Many thanks to everyone who attended the LEEF Presentation at this year’s Base London, July 11th. The presentation slides are available to download here.

Investment Products
The fund provides repayable investment finance, predominantly in the form of senior and mezzanine loans. For opportunities regarding equity, please contact the team

Eligible borrowers and projects
The fund can lend to public, private sector or joint venture entities, including ESCOs (Energy Service Companies) and social housing associations.

Eligible technologies
LEEF will finance a broad range of Energy Conservation Measures (ECMs) that provide energy saving benefits.
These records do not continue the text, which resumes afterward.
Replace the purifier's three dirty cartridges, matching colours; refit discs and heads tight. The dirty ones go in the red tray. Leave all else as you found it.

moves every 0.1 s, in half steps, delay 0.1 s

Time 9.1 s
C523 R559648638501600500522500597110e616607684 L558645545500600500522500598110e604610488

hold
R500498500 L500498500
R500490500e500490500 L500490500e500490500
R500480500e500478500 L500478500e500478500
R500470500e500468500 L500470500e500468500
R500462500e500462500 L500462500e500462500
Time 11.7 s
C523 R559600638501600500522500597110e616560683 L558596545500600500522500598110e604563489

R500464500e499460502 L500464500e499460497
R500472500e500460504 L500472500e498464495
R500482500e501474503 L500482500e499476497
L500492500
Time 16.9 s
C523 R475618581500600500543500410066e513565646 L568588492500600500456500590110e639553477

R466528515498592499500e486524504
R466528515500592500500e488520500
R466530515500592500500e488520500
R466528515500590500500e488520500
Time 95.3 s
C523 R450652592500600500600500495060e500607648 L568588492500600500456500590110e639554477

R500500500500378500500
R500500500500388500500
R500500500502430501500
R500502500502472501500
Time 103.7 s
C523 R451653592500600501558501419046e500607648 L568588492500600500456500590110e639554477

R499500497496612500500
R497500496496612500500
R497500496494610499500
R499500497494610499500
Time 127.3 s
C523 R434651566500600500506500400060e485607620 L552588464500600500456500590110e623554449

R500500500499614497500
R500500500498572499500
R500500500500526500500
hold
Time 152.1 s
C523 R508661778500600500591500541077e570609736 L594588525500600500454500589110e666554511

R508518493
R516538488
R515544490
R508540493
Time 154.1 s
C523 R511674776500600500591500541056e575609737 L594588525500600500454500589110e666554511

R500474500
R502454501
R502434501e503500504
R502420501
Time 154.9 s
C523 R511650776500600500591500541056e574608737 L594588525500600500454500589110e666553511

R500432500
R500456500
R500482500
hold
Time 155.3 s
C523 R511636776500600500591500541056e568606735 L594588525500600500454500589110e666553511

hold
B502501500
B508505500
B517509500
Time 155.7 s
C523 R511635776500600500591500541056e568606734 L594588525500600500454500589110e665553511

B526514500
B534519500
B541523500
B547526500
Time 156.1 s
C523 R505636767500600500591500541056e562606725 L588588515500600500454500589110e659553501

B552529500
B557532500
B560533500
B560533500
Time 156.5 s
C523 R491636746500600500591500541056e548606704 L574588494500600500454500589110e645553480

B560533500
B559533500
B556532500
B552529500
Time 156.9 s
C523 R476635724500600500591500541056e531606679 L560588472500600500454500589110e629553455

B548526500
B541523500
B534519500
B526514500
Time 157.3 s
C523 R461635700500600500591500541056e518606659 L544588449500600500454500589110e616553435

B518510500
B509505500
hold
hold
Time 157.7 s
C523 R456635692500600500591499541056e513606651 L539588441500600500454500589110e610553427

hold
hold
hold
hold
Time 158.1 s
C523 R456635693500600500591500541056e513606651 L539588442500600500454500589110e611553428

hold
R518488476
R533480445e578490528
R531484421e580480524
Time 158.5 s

This includes, for example, boiler replacement, campus-based Combined Heat and Power (CHP), insulation and ground source heat pumps. Please click here for a list of example ECMs

Investment Size
The fund will target investments of between £3-10m (minimum £1m; maximum £20m per borrower); and encourages project sponsors to consider how best to achieve economies of scale, for example by grouping buildings or eligible parts of broader refurbishment projects together. Smaller projects will be considered on a case-by-case basis. Draw-down of funds can be upfront or on a phased basis

Performance Targets

LEEF is a sustainable investor, targeting a socio-economic return as well as a financial return on investment. Projects supported by LEEF should aim to deliver Energy Savings (kWh) from the Energy Conservation Measures funded of at least 20% compared to conditions prior to investment.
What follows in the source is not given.